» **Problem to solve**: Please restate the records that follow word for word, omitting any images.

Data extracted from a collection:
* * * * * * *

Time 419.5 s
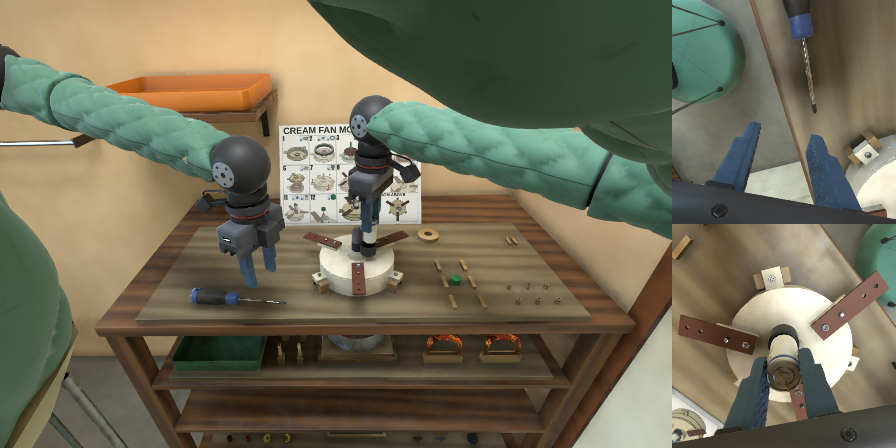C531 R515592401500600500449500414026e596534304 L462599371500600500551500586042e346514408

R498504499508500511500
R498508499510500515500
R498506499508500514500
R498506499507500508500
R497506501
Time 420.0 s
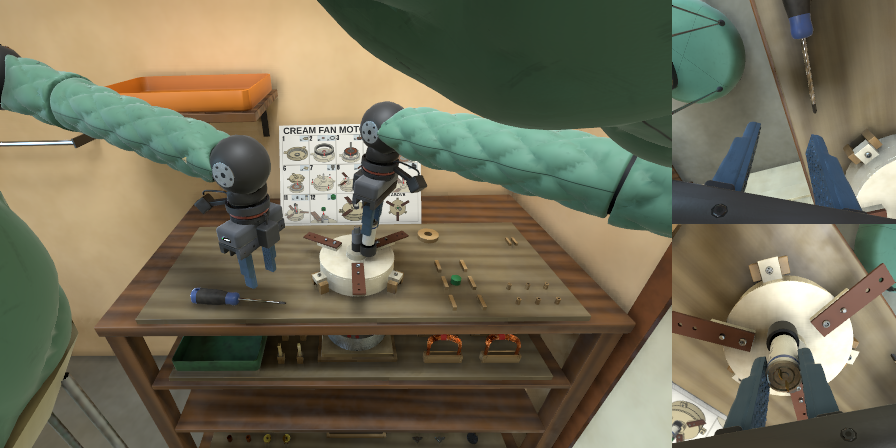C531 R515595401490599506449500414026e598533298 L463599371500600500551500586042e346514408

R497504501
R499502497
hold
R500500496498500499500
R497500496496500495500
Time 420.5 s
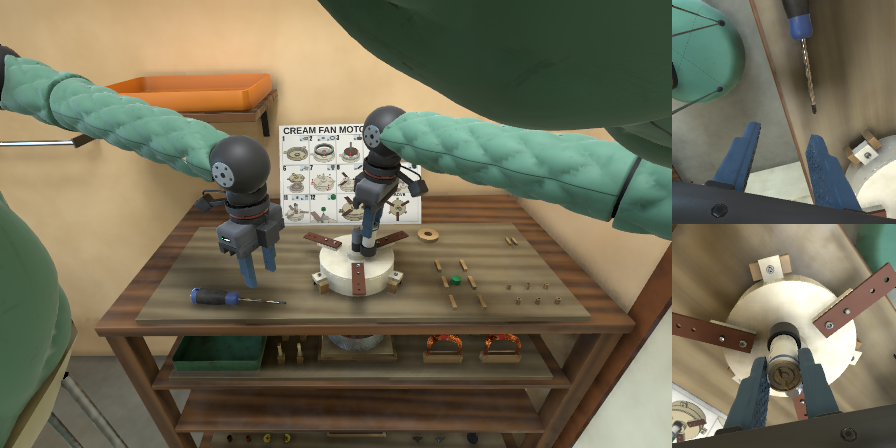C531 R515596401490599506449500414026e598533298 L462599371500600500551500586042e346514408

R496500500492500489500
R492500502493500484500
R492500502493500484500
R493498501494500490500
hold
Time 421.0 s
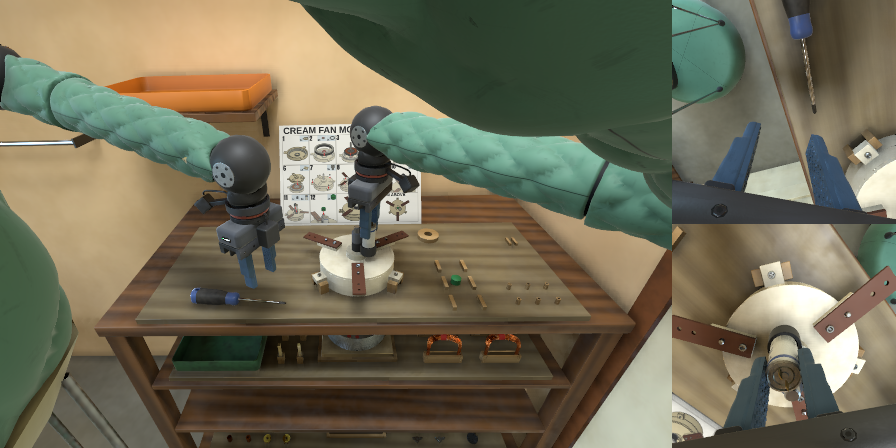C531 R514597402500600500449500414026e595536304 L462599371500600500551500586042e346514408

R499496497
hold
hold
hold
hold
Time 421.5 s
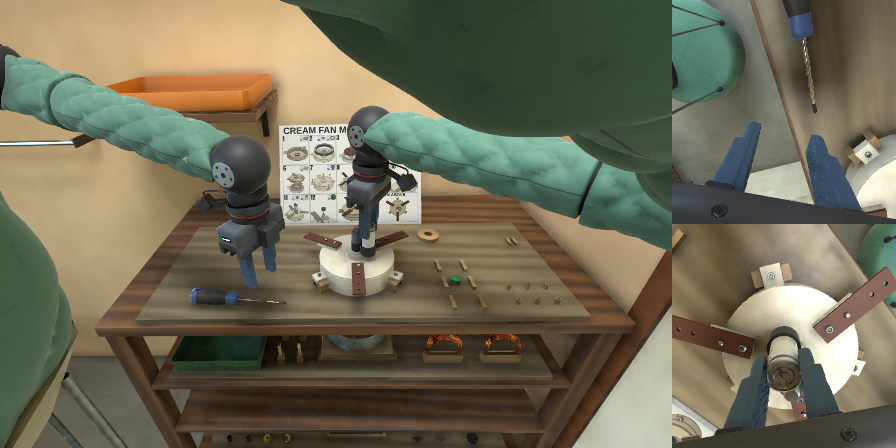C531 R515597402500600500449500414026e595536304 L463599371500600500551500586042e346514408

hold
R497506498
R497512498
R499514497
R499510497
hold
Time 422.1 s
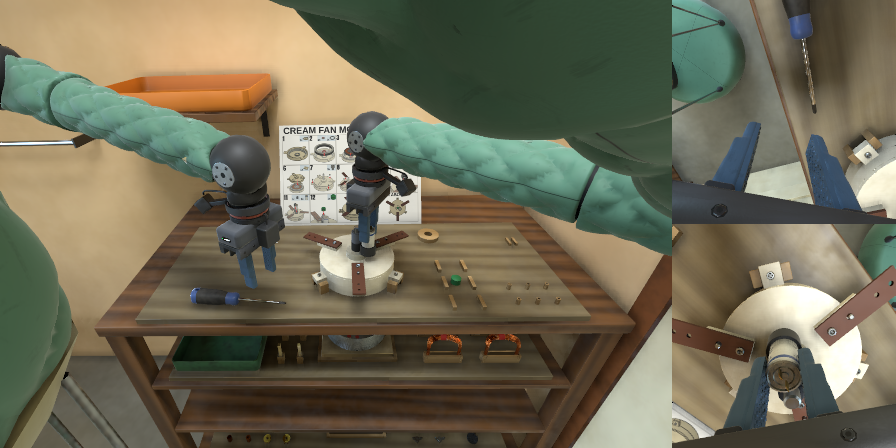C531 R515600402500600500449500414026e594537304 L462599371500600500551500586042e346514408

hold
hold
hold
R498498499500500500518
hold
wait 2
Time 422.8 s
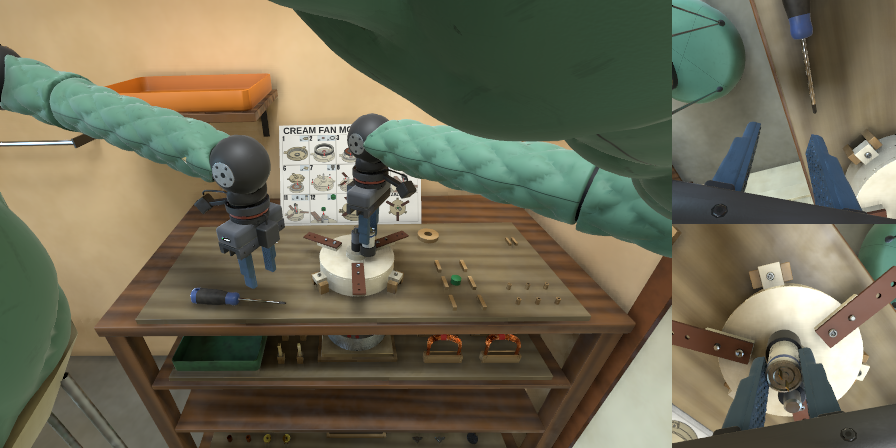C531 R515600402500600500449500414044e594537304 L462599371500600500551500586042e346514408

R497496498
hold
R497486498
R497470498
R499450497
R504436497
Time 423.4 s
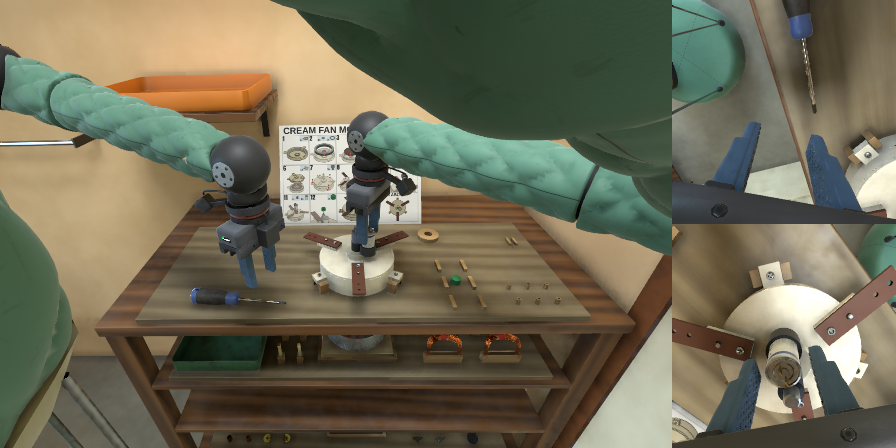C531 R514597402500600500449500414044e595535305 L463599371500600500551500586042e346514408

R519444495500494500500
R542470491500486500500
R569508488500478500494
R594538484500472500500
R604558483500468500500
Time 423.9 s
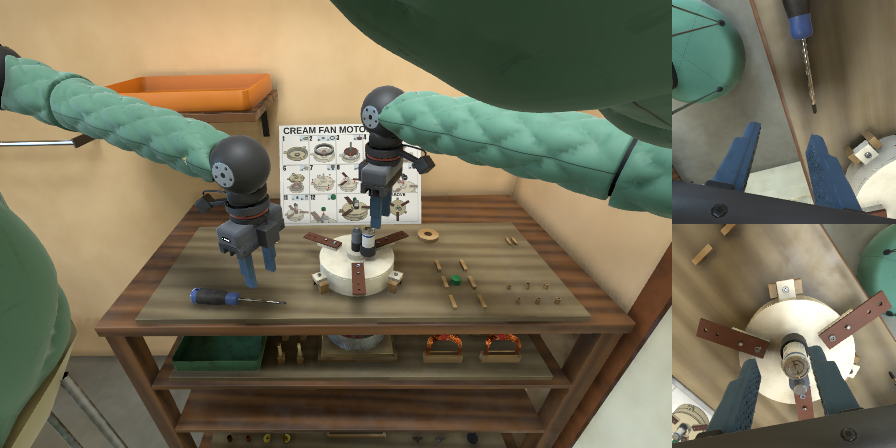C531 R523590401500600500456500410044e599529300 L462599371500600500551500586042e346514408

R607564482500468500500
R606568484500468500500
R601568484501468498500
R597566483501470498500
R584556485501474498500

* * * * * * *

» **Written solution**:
Time 419.5 s
C531 R515592401500600500449500414026e596534304 L462599371500600500551500586042e346514408

R498504499508500511500
R498508499510500515500
R498506499508500514500
R498506499507500508500
R497506501
Time 420.0 s
C531 R515595401490599506449500414026e598533298 L463599371500600500551500586042e346514408

R497504501
R499502497
hold
R500500496498500499500
R497500496496500495500
Time 420.5 s
C531 R515596401490599506449500414026e598533298 L462599371500600500551500586042e346514408

R496500500492500489500
R492500502493500484500
R492500502493500484500
R493498501494500490500
hold
Time 421.0 s
C531 R514597402500600500449500414026e595536304 L462599371500600500551500586042e346514408

R499496497
hold
hold
hold
hold
Time 421.5 s
C531 R515597402500600500449500414026e595536304 L463599371500600500551500586042e346514408

hold
R497506498
R497512498
R499514497
R499510497
hold
Time 422.1 s
C531 R515600402500600500449500414026e594537304 L462599371500600500551500586042e346514408

hold
hold
hold
R498498499500500500518
hold
wait 2
Time 422.8 s
C531 R515600402500600500449500414044e594537304 L462599371500600500551500586042e346514408

R497496498
hold
R497486498
R497470498
R499450497
R504436497
Time 423.4 s
C531 R514597402500600500449500414044e595535305 L463599371500600500551500586042e346514408

R519444495500494500500
R542470491500486500500
R569508488500478500494
R594538484500472500500
R604558483500468500500
Time 423.9 s
C531 R523590401500600500456500410044e599529300 L462599371500600500551500586042e346514408

R607564482500468500500
R606568484500468500500
R601568484501468498500
R597566483501470498500
R584556485501474498500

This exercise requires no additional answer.